20 Jahre Siegergeschichte

Das Kapital feiert!

Die Medien sind voll mit Jubelorgien über „20 Jahre Mauerfall“.

Was feiern die da eigentlich?

Sie feiern das Ende des sozialistischen Deutschlands (zumindest des 1. Versuches davon) sowie das Ende des Schaufensters „Goldener Westen“, auch als „Soziale Marktwirtschaft“ bekannt.

Die Siegergeschichte lautet in der Kurzfassung: Es gab in der DDR 1989 Demonstrationen, dann fiel die Mauer und Helmut Kohl hat die deutsche Einheit gebracht.
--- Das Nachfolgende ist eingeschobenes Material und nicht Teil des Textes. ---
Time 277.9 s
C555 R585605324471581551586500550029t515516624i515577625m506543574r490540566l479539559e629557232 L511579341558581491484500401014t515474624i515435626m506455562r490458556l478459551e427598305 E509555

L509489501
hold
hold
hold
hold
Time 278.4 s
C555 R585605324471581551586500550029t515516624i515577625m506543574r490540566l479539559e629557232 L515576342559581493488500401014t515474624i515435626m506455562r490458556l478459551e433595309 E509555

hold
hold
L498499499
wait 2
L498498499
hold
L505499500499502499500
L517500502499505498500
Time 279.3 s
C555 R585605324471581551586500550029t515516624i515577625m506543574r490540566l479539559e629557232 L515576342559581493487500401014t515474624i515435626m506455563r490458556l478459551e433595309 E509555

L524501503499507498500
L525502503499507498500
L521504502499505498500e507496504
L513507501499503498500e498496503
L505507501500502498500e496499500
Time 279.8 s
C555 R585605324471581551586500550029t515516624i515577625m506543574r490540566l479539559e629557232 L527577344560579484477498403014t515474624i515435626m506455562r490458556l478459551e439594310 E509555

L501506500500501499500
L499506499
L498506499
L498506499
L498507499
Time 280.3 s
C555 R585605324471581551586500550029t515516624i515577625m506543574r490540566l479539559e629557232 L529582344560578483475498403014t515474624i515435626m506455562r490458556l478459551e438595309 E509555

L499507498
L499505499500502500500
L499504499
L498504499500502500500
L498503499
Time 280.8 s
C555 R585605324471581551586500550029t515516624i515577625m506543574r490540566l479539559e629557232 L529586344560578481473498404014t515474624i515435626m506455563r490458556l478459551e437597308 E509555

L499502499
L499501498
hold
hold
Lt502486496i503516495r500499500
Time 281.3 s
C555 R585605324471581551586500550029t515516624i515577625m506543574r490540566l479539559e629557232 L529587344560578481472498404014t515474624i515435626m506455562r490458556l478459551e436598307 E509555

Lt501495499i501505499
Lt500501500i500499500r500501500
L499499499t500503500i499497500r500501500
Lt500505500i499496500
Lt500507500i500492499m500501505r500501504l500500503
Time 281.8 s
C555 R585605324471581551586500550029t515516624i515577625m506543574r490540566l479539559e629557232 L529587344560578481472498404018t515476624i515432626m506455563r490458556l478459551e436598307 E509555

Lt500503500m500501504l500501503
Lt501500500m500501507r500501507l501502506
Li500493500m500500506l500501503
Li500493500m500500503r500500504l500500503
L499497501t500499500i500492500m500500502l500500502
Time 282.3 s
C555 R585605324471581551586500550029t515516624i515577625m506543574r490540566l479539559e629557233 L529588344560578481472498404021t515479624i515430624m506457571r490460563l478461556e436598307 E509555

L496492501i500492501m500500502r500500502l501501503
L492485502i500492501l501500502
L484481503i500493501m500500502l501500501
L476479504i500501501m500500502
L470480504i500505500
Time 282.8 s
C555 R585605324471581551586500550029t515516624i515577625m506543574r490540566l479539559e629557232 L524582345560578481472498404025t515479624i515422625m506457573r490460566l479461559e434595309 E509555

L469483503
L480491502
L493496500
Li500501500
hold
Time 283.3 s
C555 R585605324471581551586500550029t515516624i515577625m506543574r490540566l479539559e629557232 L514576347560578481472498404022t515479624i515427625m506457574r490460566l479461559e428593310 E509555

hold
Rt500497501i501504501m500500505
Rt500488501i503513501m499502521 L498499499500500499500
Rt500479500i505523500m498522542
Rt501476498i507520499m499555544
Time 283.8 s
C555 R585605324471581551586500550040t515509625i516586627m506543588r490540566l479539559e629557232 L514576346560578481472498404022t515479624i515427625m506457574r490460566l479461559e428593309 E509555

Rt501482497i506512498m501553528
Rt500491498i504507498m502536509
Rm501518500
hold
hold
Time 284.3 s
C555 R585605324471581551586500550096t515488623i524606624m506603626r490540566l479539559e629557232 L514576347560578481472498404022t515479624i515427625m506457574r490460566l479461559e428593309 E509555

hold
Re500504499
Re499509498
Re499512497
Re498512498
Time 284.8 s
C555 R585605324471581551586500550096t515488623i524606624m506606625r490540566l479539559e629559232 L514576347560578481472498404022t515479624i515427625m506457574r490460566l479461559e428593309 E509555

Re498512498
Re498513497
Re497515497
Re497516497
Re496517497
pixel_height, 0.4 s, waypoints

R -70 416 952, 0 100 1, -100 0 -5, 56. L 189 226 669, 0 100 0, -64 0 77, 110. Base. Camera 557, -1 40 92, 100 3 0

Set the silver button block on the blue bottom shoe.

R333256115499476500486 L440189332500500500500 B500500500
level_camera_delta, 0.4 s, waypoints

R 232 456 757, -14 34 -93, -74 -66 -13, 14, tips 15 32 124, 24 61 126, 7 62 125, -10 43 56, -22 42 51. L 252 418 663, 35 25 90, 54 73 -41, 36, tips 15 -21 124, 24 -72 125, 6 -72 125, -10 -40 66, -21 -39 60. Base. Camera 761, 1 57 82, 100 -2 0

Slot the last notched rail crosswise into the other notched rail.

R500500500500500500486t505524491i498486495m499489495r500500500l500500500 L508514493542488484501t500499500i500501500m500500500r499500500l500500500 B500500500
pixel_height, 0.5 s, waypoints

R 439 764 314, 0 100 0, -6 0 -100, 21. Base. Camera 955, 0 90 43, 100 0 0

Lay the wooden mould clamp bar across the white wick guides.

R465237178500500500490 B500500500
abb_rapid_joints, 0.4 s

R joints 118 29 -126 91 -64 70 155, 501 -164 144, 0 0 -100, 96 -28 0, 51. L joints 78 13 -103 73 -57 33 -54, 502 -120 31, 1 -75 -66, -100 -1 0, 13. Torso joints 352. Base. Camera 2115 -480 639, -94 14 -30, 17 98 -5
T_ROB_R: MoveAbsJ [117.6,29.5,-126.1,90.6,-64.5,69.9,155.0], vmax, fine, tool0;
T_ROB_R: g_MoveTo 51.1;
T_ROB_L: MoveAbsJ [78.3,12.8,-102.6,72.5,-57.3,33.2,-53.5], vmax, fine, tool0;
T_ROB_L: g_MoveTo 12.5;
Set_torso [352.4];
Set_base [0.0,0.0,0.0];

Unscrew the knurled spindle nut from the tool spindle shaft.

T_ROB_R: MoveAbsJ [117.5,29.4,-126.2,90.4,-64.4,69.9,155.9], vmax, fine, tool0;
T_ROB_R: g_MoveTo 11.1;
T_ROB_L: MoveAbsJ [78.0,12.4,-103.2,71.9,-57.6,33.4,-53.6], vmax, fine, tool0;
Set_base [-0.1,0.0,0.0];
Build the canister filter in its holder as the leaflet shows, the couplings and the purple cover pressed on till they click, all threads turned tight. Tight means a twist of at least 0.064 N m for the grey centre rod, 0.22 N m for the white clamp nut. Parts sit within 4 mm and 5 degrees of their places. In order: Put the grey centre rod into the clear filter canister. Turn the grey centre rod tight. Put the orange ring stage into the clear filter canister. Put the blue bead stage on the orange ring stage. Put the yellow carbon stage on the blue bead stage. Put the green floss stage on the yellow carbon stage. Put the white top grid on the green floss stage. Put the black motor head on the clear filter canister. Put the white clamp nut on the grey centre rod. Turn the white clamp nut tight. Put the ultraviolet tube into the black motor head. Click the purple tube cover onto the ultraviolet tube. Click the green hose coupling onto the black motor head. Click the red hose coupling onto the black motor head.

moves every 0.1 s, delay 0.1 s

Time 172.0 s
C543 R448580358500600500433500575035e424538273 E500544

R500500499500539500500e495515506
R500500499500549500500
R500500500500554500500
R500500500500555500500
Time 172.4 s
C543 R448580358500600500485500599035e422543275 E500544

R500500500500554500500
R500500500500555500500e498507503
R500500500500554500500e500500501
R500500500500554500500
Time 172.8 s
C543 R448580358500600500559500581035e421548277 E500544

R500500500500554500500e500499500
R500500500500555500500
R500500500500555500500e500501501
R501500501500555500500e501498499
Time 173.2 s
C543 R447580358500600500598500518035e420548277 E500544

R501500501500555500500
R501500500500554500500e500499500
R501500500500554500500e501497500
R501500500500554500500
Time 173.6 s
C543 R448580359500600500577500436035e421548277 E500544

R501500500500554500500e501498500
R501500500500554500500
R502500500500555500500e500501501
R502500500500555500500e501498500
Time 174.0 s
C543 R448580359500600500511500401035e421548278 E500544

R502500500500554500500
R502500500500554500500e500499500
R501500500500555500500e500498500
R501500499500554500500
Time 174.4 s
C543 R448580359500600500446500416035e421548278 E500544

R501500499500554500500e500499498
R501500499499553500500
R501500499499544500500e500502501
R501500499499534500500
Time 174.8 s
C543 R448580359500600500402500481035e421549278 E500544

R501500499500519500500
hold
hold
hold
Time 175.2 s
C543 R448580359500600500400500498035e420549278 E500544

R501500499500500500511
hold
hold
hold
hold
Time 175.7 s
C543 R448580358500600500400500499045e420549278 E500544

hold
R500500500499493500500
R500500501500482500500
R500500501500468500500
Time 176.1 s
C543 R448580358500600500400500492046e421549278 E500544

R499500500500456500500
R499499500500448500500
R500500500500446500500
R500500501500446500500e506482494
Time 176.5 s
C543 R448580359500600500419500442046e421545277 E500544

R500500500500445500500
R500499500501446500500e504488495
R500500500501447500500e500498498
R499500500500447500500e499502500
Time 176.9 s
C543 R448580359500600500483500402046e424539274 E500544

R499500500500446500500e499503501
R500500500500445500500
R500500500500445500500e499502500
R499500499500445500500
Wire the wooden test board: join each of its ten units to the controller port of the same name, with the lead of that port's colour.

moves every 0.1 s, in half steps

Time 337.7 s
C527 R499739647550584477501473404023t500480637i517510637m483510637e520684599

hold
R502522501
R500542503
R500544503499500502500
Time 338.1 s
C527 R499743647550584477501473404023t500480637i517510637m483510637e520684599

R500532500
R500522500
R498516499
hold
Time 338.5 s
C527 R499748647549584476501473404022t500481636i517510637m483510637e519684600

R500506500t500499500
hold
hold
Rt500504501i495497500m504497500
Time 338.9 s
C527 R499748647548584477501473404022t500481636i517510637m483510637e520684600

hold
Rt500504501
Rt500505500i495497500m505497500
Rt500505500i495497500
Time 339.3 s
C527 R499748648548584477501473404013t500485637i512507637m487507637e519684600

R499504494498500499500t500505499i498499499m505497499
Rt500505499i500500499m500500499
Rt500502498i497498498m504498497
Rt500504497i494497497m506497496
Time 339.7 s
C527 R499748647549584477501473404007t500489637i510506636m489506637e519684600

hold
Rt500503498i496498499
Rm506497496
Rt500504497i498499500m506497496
Was geschah 1989 in der DDR?

Gute Frage. Jedenfalls nicht das, was seit 20 Jahren in den Geschichtsbüchern steht.

Da steht drin:

Die Wende und der Mauerfall sind der Beweis dafür, dass der Sozialismus nicht funktioniert und die DDR-Bürger ihn wieder loswerden wollten.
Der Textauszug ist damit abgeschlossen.